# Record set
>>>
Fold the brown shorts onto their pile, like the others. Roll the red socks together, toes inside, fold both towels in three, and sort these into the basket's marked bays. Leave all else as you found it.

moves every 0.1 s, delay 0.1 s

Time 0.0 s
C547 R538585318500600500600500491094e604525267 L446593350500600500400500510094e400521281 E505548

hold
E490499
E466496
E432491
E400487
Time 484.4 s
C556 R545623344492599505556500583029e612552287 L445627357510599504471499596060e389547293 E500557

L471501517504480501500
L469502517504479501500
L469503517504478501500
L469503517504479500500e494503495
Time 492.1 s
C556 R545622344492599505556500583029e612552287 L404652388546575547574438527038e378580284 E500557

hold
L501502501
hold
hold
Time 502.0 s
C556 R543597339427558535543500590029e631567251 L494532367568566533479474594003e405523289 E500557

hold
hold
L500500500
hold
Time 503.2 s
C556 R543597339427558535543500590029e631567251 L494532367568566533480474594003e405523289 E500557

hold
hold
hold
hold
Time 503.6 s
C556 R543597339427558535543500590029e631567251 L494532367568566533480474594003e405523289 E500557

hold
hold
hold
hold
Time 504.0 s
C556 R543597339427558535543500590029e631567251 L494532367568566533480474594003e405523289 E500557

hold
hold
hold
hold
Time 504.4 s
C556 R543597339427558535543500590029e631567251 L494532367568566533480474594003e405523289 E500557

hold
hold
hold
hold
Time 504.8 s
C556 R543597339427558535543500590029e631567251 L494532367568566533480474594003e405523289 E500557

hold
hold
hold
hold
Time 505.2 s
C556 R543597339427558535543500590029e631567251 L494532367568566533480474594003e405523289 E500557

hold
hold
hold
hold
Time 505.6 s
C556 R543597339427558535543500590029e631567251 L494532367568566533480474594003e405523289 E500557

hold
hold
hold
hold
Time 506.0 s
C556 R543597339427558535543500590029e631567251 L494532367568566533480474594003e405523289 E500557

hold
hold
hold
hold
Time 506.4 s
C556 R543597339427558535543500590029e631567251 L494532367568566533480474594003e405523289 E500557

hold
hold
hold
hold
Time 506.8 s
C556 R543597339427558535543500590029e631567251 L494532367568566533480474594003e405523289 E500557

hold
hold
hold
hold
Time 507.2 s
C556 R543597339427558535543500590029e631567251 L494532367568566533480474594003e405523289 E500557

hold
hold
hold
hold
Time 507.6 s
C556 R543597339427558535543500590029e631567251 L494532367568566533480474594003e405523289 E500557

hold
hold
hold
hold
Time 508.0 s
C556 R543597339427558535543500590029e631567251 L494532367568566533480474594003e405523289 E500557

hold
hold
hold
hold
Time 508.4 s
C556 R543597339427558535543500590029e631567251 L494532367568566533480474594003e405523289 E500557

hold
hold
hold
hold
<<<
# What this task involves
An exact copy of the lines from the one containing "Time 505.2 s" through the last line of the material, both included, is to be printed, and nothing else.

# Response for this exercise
Time 505.2 s
C556 R543597339427558535543500590029e631567251 L494532367568566533480474594003e405523289 E500557

hold
hold
hold
hold
Time 505.6 s
C556 R543597339427558535543500590029e631567251 L494532367568566533480474594003e405523289 E500557

hold
hold
hold
hold
Time 506.0 s
C556 R543597339427558535543500590029e631567251 L494532367568566533480474594003e405523289 E500557

hold
hold
hold
hold
Time 506.4 s
C556 R543597339427558535543500590029e631567251 L494532367568566533480474594003e405523289 E500557

hold
hold
hold
hold
Time 506.8 s
C556 R543597339427558535543500590029e631567251 L494532367568566533480474594003e405523289 E500557

hold
hold
hold
hold
Time 507.2 s
C556 R543597339427558535543500590029e631567251 L494532367568566533480474594003e405523289 E500557

hold
hold
hold
hold
Time 507.6 s
C556 R543597339427558535543500590029e631567251 L494532367568566533480474594003e405523289 E500557

hold
hold
hold
hold
Time 508.0 s
C556 R543597339427558535543500590029e631567251 L494532367568566533480474594003e405523289 E500557

hold
hold
hold
hold
Time 508.4 s
C556 R543597339427558535543500590029e631567251 L494532367568566533480474594003e405523289 E500557

hold
hold
hold
hold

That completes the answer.